Chief Decker saw Marty coming out of the Broadway side of the building and learned from him that there were other firemen still inside.

"Tell 'em to come out--quick!" yelled the chief. "The building's coming down!"

There was no necessity to tell the firemen to scatter by the time Marty had gone inside again to obey the chief's order. A mighty totter and rumble had sent the firemen groping wildly toward windows and doors, and many of the men jumped from windows a story above the street. Marty slid to the ground astride a ladder, and while he and his companions were stampeding from the shaky walls Barnum's Museum collapsed with a long roar.

That was the time the new or paid department was coming into being. One by one the old volunteers were being honorably discharged. By November of that year the department was quite organized.

The esteem in which the old volunteers were held in the days of their glory scarcely is appreciated by the present generation in Manhattan. Half a dozen Mayors, perhaps more, in the early days owed their position almost altogether to their prominence as firemen, and in fact it was from the ranks of the volunteer smoke eaters that most of the public offices of the day were filled. p> There came a time toward the close of the activity of the volunteers when a few of the thoughtless and hot headed among them caused the glory of the organization to be dimmed a bit. Year by year the rivalry among the companies due to the eagerness of each to be the first to arrive at the blaze grew more bitter. There were accusations even that friends of the men in one company would try to block the way of a rival crowd trundling a hose cart or hand engine along.

A street fight between the members of Engine companies 40 and 53 while both were headed for a downtown fire was the last straw. There was a collision of men and engines as each party tried to crowd the other aside.

One enthusiast took out time to punch the nearest member of the rival crowd. That was the signal for all to forget the blaze and drop everything to fight it out then and there. And while the fire blew merrily onward there was a gorgeous fight underway that developed one of the best crops of broken noses ever seen on the island.

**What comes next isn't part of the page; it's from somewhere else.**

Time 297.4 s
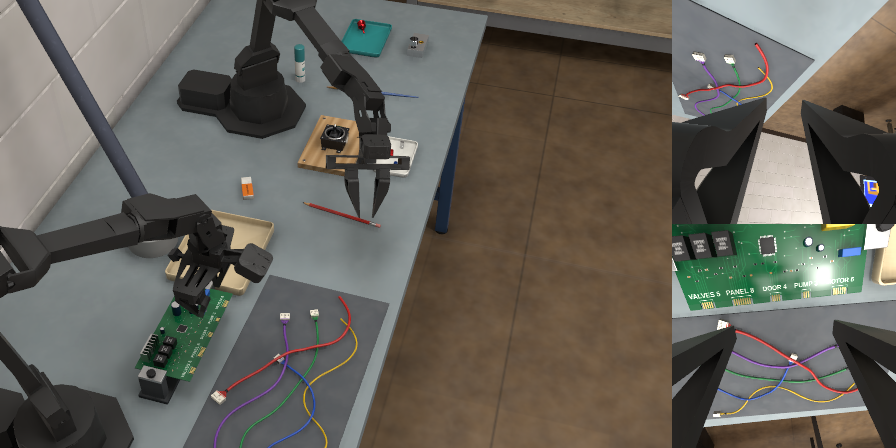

All New York raised a hue and cry the next day. The newspapers thundered their stormiest and the city helped to swell the chorus of disgust. The protests of the press continued so steadily that soon the disbandment of the last of the companies followed.

It is unfortunate that the volunteer firemen passed out under a cloud because of the actions of the rowdies of the department. Almost all of the best known men of their day ran with the old hand engines, and they gave their time day or night without pay or reward of any kind except the esteem of their neighbors and the joy of fighting the flames, for your fire company was your religion when Marty Keese was young.